The Data Lineage feature is capable of capturing the life cycle of data that goes through pipeline components. It enables tracking progress of data at every stage when it flows in the pipeline.
The Data lineage button is available on the pipeline tile. It is enabled for both Spark and Storm pipelines.
The Data Lineage functionality works in the similar manner for Storm and Spark.
The Configure option of Data Lineage enables you to perform following operations:
- Enable or Disable Data Lineage feature.
- Configure Audit ID generation rules.
- Determine Kafka sink to be used for Data Lineage.
Audit ID: You can provide Audit ID to the message flowing in the pipeline. For example, if thousands of messages are flowing in the pipeline and you want to search one or two messages. It will be really a tedious job. Audit Id option is helpful and helps in searching messages in few seconds.

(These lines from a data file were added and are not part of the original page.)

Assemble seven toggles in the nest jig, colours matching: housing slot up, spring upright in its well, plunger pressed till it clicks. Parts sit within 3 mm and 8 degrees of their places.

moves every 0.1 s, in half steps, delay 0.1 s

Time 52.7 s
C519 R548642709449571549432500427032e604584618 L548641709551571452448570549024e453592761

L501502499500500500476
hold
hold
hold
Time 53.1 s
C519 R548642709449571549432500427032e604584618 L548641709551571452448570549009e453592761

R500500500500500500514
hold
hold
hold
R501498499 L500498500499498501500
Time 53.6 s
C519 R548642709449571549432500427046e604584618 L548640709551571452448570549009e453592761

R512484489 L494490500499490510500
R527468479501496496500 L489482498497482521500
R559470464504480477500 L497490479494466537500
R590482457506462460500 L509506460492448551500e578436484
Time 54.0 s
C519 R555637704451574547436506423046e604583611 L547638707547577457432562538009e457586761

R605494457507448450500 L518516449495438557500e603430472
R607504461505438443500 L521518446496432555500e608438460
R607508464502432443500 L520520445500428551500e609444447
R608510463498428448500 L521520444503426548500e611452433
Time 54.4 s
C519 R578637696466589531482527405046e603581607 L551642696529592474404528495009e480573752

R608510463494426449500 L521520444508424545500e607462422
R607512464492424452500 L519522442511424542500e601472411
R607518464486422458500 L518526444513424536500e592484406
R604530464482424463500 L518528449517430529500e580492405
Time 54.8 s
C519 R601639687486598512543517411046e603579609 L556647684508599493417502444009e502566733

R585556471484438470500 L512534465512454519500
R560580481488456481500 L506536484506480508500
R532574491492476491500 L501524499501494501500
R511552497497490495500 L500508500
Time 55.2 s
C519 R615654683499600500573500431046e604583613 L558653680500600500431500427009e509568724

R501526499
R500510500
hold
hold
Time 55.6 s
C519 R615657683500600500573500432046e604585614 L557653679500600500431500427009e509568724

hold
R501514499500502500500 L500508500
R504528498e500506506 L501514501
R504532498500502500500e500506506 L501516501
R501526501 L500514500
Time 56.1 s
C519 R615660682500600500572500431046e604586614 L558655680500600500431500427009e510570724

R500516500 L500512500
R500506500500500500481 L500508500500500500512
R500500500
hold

Sink: After auditing is enabled and a unique id is provided to the messages, data will flow further in the pipeline and will be finally dumped to Kafka.
This option enables you to view or search the Lineage data from its source to its destination.
There are three options for searching the Lineage data:
- Exact Match
- Prefix Search
- Time Range Search
Exact Match: An exact match search criterion will search for the exact matching phrase. For example, if you enter John in the Row Id Field. Search result will display all the messages which contain John.
Prefix Match: It will match the prefix that you entered in the search criterion. For example, enter the Prefix as J in the row search criteria. It will display all the records in which the message name starts with J.
Time Range Search: You can specify the date and time duration for which you wish to view the records. For example, if you enter the date 12.12.2016 and specify the time duration from 13.44:09 to 13.50.09.The system will fetch all the records of the specified time duration.